パソコンの引越しは、古いパソコン上で持って行くものをまとめる「荷造り」、新しいパソコンに持って行く「運送」、新しいパソコン上で利用できるようにする「荷解き」から成る作業です。引越しソフトを利用する場合には、「荷造り」と「荷解き」をソフトがほぼ自動的に行います。手動で行う場合には、移行に必要なものを集めたり、新しいパソコン側で取り込んだりといったことを全て手作業で行います。
ユーザーが作成したデータは、規定では各自のフォルダ内の「ドキュメント」「ピクチャ」「ビデオ」「ミュージック」に保存されていまます。共有フォルダを使用している場合は、ユーザーフォルダ内の「パブリック」以下に保存されています。特別な場所に保存していなければ、これらフォルダ内のファイルを新しいパソコンにコピーすれば、作成したデータファイルを持ち出すことができます。
アプリの設定や固有のデータ(ブラウザのお気に入りやメールデータ、アドレス帳など)は、データが保存されているファイルを持って行くだけでよいものもあれば、アプリのエクスポート機能を使って移行用のファイルを作成し、移行先でインポート機能を使って取り込むものもあります。
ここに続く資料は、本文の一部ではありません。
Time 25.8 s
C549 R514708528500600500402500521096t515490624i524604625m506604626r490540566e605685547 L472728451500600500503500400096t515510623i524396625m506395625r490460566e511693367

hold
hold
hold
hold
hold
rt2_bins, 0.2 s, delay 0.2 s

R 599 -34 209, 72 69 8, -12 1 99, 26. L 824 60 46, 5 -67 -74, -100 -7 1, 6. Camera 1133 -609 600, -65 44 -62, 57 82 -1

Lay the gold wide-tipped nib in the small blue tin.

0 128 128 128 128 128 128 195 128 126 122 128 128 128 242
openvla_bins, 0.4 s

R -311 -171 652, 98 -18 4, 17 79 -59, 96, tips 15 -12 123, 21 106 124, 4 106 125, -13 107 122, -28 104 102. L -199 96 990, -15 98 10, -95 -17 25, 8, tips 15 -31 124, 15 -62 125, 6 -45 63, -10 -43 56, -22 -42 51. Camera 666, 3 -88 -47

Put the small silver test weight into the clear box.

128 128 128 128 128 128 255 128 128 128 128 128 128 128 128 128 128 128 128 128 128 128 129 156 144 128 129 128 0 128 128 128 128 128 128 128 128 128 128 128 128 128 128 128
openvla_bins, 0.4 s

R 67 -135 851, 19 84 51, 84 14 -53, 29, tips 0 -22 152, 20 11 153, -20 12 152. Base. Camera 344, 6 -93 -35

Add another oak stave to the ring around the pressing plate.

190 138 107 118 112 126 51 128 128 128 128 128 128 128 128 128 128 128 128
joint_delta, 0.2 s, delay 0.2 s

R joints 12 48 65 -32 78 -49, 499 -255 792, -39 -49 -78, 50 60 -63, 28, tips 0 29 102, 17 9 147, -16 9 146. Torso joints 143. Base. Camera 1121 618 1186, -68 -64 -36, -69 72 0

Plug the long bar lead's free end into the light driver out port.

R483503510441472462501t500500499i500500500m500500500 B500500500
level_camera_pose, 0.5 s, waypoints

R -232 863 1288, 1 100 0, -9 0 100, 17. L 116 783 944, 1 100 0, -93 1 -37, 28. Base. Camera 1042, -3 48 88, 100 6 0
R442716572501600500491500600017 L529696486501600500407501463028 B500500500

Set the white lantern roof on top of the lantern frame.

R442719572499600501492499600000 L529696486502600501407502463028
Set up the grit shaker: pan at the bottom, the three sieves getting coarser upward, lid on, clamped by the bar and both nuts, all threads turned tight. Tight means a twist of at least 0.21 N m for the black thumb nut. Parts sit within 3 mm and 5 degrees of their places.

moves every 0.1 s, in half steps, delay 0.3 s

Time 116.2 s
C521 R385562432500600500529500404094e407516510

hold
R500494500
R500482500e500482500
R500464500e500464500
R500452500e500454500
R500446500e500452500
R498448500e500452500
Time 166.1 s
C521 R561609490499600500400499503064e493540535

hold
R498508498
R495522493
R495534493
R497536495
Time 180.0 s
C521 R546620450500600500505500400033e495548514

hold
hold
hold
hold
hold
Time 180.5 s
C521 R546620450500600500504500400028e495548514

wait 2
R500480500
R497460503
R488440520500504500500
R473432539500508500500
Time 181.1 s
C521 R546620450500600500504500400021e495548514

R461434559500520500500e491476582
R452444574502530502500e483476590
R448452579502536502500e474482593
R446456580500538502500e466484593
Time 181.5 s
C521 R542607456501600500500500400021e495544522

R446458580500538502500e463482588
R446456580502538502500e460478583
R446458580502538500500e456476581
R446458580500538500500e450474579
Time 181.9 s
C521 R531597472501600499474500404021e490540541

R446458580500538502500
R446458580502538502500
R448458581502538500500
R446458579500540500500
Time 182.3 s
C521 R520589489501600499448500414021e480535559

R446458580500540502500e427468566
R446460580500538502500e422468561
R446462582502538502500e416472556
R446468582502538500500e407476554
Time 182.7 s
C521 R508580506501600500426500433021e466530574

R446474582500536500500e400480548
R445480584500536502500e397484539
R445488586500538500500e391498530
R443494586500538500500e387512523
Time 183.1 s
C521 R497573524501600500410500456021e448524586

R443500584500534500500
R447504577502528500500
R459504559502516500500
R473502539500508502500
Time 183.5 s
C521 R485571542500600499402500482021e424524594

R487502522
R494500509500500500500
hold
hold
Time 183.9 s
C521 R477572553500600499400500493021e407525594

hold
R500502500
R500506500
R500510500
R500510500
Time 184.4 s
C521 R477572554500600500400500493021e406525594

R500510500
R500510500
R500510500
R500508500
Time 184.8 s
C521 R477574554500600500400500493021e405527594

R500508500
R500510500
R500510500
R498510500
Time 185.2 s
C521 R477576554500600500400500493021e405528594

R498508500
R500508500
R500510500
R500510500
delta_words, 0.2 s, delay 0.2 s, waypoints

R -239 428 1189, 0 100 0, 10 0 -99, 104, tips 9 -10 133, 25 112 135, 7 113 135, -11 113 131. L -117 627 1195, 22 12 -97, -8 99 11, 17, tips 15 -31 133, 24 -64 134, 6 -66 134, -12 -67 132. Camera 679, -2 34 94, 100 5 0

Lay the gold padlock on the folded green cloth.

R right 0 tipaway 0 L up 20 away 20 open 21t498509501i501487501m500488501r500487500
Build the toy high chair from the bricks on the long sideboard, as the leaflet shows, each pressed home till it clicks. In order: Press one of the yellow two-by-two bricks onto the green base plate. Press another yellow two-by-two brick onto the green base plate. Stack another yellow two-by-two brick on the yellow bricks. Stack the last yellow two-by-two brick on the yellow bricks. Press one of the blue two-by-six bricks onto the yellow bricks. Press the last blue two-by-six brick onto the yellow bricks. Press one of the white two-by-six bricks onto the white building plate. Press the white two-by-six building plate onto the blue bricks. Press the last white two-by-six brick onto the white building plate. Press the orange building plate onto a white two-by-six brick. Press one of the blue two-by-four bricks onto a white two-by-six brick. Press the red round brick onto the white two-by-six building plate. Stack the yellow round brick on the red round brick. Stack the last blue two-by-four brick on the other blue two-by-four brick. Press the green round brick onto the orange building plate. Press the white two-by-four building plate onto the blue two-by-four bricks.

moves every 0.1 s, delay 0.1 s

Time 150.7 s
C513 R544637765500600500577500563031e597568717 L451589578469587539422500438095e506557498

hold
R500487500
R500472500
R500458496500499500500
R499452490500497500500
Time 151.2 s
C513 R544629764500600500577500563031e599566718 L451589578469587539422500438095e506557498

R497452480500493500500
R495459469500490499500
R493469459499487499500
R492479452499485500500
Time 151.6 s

詳しくは、お使いのアプリのマニュアル等でご確認ください。
新旧パソコン間の運送手段には、次のようなものが利用できます。
●リムーバブルメディア
USBメモリや外付けハードディスクなどの着脱可能なリムーバブルメディアを使用すると、引越し荷物を短時間に受け渡すことができます。注意点は、移行するデータ量に合った容量のメディアが必要になることです。容量が32GB~64GB程度に収まれば、USBメモリが手軽ですが、容量を上回るようならハードディスクをお勧めします。数千~1万円程度で、Vitaパソコンの内蔵ハードディスクなら丸ごと入ってしまう、500GB~1TBの製品が手に入ります。
●家庭内LAN
インターネット回線が接続されている有線や無線のホームルーターに、新旧両方のパソコンをつなぐと、直接データを転送することができます。古い環境では転送速度に難がありますが、余分な出費を抑えられます。
●クラウドストレージ
OneDriveやGoogle Drive、Dropboxなどのクラウドストレージも利用できます。無料で使える容量が少なく、LANをさらに下回る転送速度ですが、今後もクラウドにファイルを保存し、どこからでもアクセスできるようにしたいのであれば、この機会にアップロードしておくとよいかもしれません。